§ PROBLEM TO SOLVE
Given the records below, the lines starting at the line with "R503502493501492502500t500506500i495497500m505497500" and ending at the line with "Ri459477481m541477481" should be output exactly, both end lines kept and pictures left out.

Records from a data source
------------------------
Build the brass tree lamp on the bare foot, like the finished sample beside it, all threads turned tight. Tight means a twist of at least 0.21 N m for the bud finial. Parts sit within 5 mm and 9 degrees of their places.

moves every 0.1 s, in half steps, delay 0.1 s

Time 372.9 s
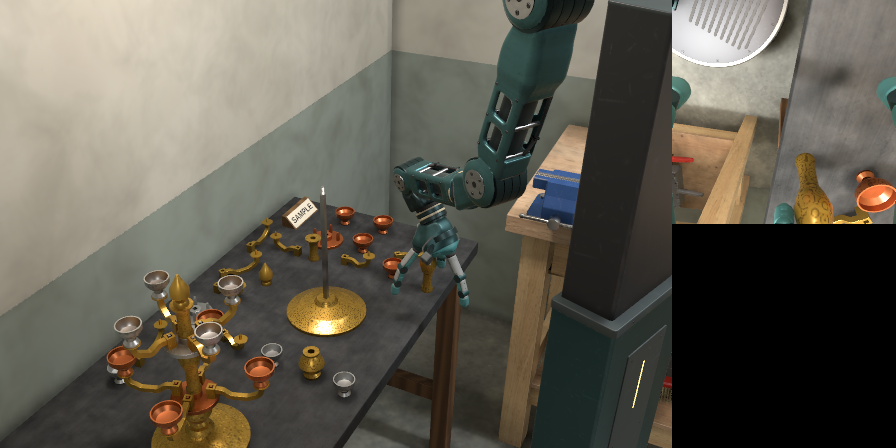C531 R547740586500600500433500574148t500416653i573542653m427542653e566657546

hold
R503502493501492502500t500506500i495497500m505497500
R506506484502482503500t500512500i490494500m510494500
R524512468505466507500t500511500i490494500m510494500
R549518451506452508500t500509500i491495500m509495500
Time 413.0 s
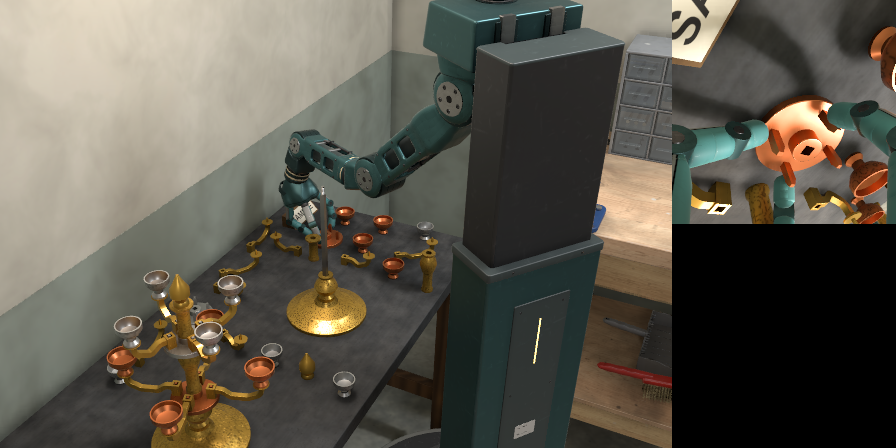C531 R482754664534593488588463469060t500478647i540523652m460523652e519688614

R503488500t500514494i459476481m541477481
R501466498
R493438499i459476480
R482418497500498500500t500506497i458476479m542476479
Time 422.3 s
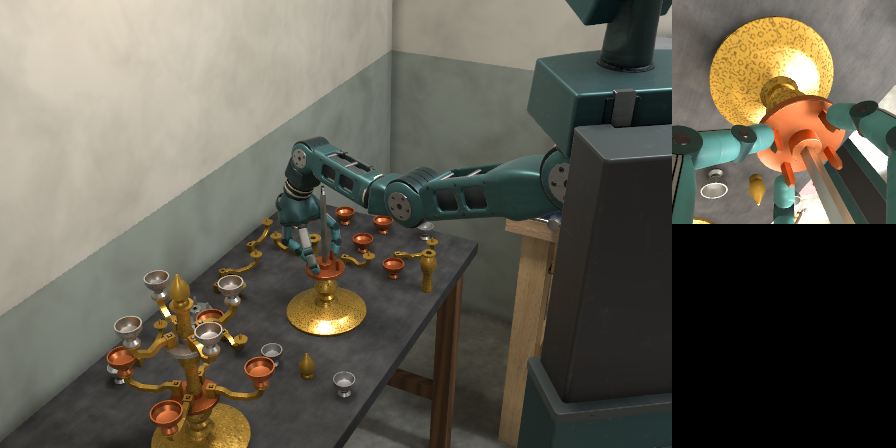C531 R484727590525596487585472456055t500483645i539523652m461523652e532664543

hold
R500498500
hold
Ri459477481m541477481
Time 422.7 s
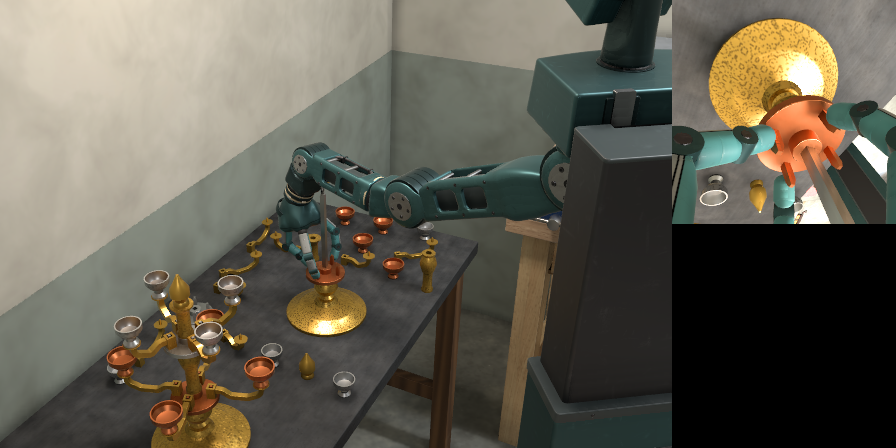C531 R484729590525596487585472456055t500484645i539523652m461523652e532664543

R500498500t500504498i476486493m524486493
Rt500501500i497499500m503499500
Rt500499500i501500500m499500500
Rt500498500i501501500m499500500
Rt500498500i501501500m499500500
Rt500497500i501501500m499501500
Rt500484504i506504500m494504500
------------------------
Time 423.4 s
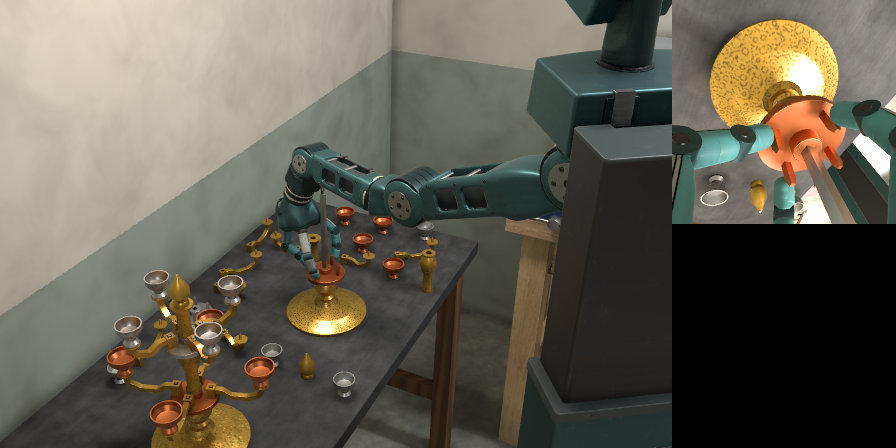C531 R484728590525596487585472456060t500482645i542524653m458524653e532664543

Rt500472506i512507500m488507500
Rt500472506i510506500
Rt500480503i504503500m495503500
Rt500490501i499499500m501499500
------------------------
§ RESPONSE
R503502493501492502500t500506500i495497500m505497500
R506506484502482503500t500512500i490494500m510494500
R524512468505466507500t500511500i490494500m510494500
R549518451506452508500t500509500i491495500m509495500
Time 413.0 s
C531 R482754664534593488588463469060t500478647i540523652m460523652e519688614

R503488500t500514494i459476481m541477481
R501466498
R493438499i459476480
R482418497500498500500t500506497i458476479m542476479
Time 422.3 s
C531 R484727590525596487585472456055t500483645i539523652m461523652e532664543

hold
R500498500
hold
Ri459477481m541477481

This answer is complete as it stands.